She made some hasty toilette, more because she wanted to look a fit companion for him, and not a wretched derelict. They summoned her, proffering a cup of acorn coffee, which she waved aside. The bitter cold air of the snowy April morning braced her. She entered the shuttered, armoured prison taxi in which Bertie and a soldier were placed already. Bertie had his arms tied, but not too painfully. He was shivering with the cold, but as he said, "Not afraid, miss. It'll come out allright, some'ow. That Mr. Walcker, 'e done me a lot of good. At any rate I'll show how an Englishman can die. 'Sides 'e says reprieves sometimes comes at the last moment. They takes a pleasure in tantalizin' you. And the doctor put somethin' in me cup of coffee, sort of keeps me spirits up."

But for Vivie, that drive was an unforgettable agony. They went through suburbs where the roads had been unrepaired or torn up by shrapnel. The snow lay in places so thickly that it nearly stopped the motor. Still, it came to an end at last. The door on one side was wrenched open; she was pulled out rather unceremoniously; then, the pinioned Bertie, who was handed over to a guard; and the soldier escort after him, who took his place promptly by his side. Vivie had just time to note the ugly red-brick exterior of the main building of the Tir National. It reminded her vaguely of some hastily-constructed Exhibition at Earl's Court or Olympia. Then she was pushed inside a swinging door, into a freezing corridor; where the Prison Directeur and Monsieur Walcker were standing—irresolute, weeping....

"Where is Bertie?" she asked.

"He is being prepared for the shooting party," they answered. "It will soon be over ... dear dear lady ... try to be calm—"

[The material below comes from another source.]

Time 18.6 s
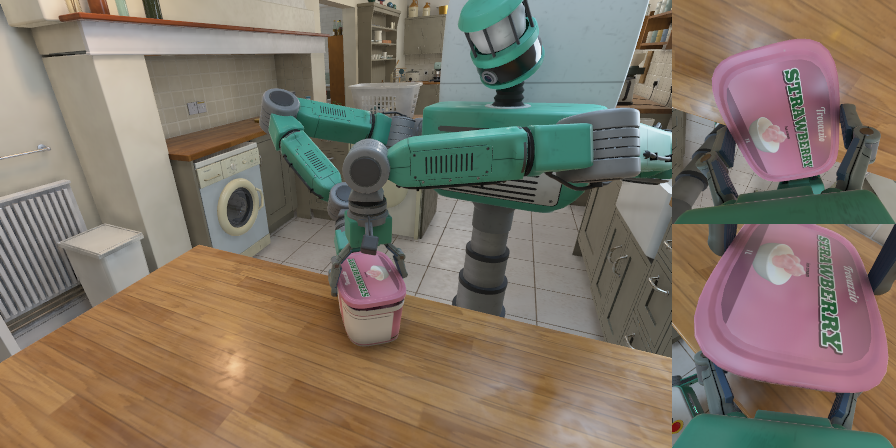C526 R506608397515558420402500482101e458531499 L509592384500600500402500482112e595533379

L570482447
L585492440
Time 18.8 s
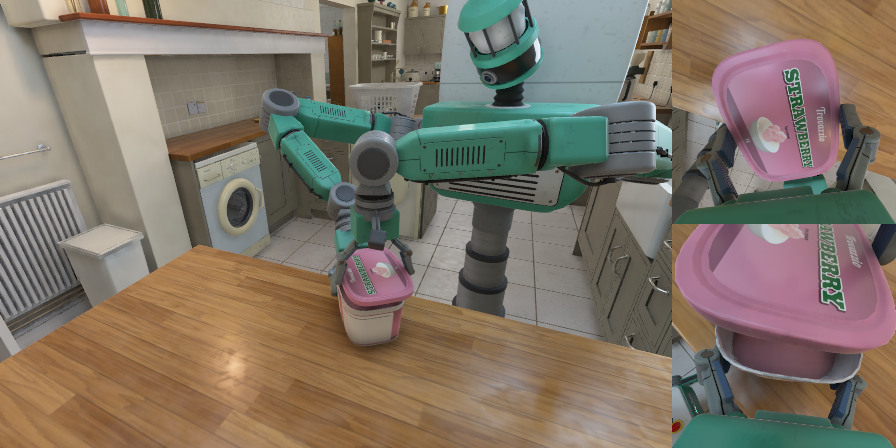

"I will be as calm as you like," she said, "I will behave with the utmost correctitude or whatever you call it, if you—if they—the soldiers—the officer—will let me see him—as you promised—up to the last, the very last. But by God—if there is a God—if you or they prevent me, I'll—"

Inexplicably, sheer mind-force prevailed, without the need for formulating the threat the poor grief-maddened woman might have uttered—she moved unresisted to a swing door which opened on to a kind of verandah. Here was drawn up the firing party, and in front of them, fifteen feet away on snow-sodden, trampled grass, stood Bertie. He caught sight of Vivie passing in, behind the firing party, and standing beyond them at the verandah rail. He straightened himself; ducked his head aside from the handkerchief with which they were going to bandage his eyes, and shouted "Take away your blasted handkerchief! I ain't afraid o' the guns. If you'll let me look at HER, I'll stand as quiet as quiet."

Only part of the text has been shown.